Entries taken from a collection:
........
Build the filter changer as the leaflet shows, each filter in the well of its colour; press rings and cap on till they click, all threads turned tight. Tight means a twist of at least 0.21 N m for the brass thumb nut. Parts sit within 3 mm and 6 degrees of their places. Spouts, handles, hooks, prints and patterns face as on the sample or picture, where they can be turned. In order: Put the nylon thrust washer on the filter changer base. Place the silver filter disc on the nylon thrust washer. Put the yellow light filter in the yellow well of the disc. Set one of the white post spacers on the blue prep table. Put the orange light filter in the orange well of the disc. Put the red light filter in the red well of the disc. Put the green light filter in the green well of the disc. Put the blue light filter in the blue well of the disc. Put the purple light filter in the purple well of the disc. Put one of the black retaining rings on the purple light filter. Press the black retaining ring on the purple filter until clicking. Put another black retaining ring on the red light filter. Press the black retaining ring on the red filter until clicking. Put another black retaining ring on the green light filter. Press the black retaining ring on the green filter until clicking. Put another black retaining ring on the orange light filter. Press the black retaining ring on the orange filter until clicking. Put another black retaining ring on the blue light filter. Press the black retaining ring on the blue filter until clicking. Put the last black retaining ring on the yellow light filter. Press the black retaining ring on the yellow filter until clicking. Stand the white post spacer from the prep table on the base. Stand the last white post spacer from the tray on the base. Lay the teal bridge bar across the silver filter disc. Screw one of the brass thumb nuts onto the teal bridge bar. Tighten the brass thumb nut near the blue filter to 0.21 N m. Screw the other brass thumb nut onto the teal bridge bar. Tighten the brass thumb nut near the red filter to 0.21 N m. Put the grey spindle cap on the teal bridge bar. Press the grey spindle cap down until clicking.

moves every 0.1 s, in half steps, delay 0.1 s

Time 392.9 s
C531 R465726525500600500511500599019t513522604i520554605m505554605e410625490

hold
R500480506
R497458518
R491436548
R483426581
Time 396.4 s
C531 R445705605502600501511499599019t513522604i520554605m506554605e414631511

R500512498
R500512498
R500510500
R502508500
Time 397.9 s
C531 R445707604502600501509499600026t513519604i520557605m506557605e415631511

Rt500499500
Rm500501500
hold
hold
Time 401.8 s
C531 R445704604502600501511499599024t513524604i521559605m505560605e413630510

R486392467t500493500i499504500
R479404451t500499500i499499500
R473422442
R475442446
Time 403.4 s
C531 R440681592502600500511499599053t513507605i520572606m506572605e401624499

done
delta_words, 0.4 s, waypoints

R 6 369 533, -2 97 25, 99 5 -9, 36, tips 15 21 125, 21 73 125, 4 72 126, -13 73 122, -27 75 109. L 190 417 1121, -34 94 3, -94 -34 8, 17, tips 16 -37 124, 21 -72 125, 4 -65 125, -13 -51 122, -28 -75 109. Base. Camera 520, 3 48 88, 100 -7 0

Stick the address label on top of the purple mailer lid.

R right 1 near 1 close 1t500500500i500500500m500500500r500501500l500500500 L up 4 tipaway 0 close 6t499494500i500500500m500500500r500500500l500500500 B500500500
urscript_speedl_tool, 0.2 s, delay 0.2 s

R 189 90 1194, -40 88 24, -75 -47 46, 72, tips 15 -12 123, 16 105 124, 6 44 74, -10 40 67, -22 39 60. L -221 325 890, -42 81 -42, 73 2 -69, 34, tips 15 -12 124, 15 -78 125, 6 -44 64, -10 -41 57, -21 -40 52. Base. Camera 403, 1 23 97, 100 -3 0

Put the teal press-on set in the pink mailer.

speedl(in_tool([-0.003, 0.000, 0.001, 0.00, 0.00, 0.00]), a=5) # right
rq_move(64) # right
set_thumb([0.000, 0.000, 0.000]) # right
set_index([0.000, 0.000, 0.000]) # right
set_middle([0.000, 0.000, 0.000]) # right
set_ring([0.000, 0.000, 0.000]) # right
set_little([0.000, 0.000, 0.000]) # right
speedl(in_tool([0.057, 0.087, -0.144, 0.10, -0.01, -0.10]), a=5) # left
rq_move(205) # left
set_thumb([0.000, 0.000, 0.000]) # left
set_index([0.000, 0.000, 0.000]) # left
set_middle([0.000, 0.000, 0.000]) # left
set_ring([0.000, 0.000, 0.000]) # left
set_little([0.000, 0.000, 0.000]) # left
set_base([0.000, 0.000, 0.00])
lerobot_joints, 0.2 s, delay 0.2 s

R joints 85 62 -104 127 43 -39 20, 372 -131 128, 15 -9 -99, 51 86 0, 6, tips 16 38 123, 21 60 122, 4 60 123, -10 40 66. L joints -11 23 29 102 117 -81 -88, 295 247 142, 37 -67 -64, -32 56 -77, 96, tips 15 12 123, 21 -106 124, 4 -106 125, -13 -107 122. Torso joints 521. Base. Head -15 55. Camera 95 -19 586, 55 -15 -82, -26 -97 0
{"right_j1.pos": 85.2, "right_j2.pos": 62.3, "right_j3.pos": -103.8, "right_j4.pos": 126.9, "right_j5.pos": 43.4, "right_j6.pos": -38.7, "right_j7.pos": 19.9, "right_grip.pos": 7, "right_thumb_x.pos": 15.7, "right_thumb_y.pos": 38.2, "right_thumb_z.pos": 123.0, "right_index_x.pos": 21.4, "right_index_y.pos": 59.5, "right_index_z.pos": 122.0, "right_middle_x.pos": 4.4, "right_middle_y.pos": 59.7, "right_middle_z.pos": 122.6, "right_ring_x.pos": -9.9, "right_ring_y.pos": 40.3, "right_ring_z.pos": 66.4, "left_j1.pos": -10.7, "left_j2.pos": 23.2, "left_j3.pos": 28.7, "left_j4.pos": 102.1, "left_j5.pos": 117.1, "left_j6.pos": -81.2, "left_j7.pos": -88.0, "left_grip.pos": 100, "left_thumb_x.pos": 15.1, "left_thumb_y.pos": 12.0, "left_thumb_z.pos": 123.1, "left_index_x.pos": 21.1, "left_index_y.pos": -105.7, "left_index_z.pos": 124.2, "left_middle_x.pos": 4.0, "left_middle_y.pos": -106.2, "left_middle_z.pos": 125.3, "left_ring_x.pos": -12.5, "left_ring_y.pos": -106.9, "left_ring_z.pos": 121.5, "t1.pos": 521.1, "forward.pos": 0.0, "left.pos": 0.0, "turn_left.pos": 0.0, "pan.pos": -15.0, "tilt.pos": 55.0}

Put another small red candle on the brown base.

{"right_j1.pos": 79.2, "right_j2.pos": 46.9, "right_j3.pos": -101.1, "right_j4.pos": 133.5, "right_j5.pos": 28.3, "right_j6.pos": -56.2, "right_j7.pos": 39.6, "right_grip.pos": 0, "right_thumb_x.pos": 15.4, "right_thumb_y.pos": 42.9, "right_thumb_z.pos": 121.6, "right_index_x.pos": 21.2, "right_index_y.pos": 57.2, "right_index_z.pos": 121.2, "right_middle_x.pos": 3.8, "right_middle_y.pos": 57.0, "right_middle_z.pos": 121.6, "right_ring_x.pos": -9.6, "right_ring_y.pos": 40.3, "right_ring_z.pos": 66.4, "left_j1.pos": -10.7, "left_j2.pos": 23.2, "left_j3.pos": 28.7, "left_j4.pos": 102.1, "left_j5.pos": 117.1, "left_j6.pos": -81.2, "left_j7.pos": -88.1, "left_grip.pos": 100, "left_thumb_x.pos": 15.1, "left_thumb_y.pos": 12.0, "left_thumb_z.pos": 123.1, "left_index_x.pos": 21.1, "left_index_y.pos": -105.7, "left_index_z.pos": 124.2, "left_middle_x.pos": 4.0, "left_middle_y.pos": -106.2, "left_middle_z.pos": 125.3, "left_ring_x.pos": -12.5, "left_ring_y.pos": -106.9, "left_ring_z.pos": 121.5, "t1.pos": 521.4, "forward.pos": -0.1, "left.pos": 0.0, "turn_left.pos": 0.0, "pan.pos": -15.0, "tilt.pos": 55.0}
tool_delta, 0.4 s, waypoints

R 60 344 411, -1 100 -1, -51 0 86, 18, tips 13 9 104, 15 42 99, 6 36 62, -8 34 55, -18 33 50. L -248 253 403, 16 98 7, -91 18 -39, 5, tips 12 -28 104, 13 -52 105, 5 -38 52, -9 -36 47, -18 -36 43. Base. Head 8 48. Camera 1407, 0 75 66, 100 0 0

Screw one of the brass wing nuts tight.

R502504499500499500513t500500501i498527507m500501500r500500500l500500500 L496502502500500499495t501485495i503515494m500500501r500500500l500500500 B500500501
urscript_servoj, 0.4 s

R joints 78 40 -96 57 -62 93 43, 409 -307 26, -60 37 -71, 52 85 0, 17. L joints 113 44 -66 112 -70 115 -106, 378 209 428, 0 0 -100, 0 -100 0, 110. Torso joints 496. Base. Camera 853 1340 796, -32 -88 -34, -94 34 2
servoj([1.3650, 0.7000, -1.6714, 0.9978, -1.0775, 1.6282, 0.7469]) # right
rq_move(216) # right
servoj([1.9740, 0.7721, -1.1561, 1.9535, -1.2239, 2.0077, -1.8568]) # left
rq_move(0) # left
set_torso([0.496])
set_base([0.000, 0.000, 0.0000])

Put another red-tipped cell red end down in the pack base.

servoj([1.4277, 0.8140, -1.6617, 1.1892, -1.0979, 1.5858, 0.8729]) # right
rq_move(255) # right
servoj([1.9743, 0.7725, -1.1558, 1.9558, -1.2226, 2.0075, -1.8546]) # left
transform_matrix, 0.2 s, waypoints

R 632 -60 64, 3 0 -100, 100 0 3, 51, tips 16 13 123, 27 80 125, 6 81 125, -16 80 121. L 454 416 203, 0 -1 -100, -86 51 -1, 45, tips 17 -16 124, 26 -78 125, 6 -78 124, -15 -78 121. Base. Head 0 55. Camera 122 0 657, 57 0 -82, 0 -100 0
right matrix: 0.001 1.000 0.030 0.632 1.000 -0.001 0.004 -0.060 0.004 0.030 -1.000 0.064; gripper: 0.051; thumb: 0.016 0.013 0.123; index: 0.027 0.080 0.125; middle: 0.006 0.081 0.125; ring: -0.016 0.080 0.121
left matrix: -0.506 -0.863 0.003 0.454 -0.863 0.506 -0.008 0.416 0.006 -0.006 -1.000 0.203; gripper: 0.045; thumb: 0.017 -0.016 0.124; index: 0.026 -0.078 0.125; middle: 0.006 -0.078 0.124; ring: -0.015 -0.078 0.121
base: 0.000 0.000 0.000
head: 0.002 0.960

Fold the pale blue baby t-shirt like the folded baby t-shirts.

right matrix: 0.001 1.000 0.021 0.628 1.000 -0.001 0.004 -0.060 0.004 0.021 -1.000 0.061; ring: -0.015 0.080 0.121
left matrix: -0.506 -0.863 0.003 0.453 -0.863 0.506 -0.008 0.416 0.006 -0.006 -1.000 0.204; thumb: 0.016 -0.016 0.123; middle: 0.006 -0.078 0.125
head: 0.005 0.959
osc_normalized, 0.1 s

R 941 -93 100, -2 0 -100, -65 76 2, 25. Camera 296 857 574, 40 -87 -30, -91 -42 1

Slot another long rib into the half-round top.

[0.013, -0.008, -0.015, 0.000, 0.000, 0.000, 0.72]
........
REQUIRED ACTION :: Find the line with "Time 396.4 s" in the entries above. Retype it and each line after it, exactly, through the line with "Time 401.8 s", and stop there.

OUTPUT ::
Time 396.4 s
C531 R445705605502600501511499599019t513522604i520554605m506554605e414631511

R500512498
R500512498
R500510500
R502508500
Time 397.9 s
C531 R445707604502600501509499600026t513519604i520557605m506557605e415631511

Rt500499500
Rm500501500
hold
hold
Time 401.8 s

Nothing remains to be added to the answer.